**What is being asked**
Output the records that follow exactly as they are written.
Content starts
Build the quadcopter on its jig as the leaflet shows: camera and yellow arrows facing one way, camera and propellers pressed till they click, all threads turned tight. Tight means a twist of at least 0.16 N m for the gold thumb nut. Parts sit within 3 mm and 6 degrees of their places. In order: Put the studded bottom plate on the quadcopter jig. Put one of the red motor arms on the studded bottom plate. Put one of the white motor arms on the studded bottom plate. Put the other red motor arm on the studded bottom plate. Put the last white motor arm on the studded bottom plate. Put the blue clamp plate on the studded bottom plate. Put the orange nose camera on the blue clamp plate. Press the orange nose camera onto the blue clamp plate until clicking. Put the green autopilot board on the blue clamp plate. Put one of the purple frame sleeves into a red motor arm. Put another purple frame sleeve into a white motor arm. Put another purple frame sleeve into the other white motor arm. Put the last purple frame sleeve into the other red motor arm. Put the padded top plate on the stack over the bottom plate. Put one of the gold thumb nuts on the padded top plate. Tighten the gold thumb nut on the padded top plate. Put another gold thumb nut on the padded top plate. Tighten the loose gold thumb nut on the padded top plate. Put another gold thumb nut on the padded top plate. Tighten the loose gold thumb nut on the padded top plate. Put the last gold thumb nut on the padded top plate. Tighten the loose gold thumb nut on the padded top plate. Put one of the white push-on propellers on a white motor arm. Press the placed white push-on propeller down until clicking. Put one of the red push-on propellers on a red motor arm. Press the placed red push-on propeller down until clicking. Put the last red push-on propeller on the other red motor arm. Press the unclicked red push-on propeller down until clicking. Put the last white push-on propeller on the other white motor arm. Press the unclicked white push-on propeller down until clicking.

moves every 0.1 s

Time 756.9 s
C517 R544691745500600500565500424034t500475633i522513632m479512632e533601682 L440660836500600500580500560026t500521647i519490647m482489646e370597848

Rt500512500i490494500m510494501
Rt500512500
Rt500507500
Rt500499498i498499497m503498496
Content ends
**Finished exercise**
Build the quadcopter on its jig as the leaflet shows: camera and yellow arrows facing one way, camera and propellers pressed till they click, all threads turned tight. Tight means a twist of at least 0.16 N m for the gold thumb nut. Parts sit within 3 mm and 6 degrees of their places. In order: Put the studded bottom plate on the quadcopter jig. Put one of the red motor arms on the studded bottom plate. Put one of the white motor arms on the studded bottom plate. Put the other red motor arm on the studded bottom plate. Put the last white motor arm on the studded bottom plate. Put the blue clamp plate on the studded bottom plate. Put the orange nose camera on the blue clamp plate. Press the orange nose camera onto the blue clamp plate until clicking. Put the green autopilot board on the blue clamp plate. Put one of the purple frame sleeves into a red motor arm. Put another purple frame sleeve into a white motor arm. Put another purple frame sleeve into the other white motor arm. Put the last purple frame sleeve into the other red motor arm. Put the padded top plate on the stack over the bottom plate. Put one of the gold thumb nuts on the padded top plate. Tighten the gold thumb nut on the padded top plate. Put another gold thumb nut on the padded top plate. Tighten the loose gold thumb nut on the padded top plate. Put another gold thumb nut on the padded top plate. Tighten the loose gold thumb nut on the padded top plate. Put the last gold thumb nut on the padded top plate. Tighten the loose gold thumb nut on the padded top plate. Put one of the white push-on propellers on a white motor arm. Press the placed white push-on propeller down until clicking. Put one of the red push-on propellers on a red motor arm. Press the placed red push-on propeller down until clicking. Put the last red push-on propeller on the other red motor arm. Press the unclicked red push-on propeller down until clicking. Put the last white push-on propeller on the other white motor arm. Press the unclicked white push-on propeller down until clicking.

moves every 0.1 s

Time 756.9 s
C517 R544691745500600500565500424034t500475633i522513632m479512632e533601682 L440660836500600500580500560026t500521647i519490647m482489646e370597848

Rt500512500i490494500m510494501
Rt500512500
Rt500507500
Rt500499498i498499497m503498496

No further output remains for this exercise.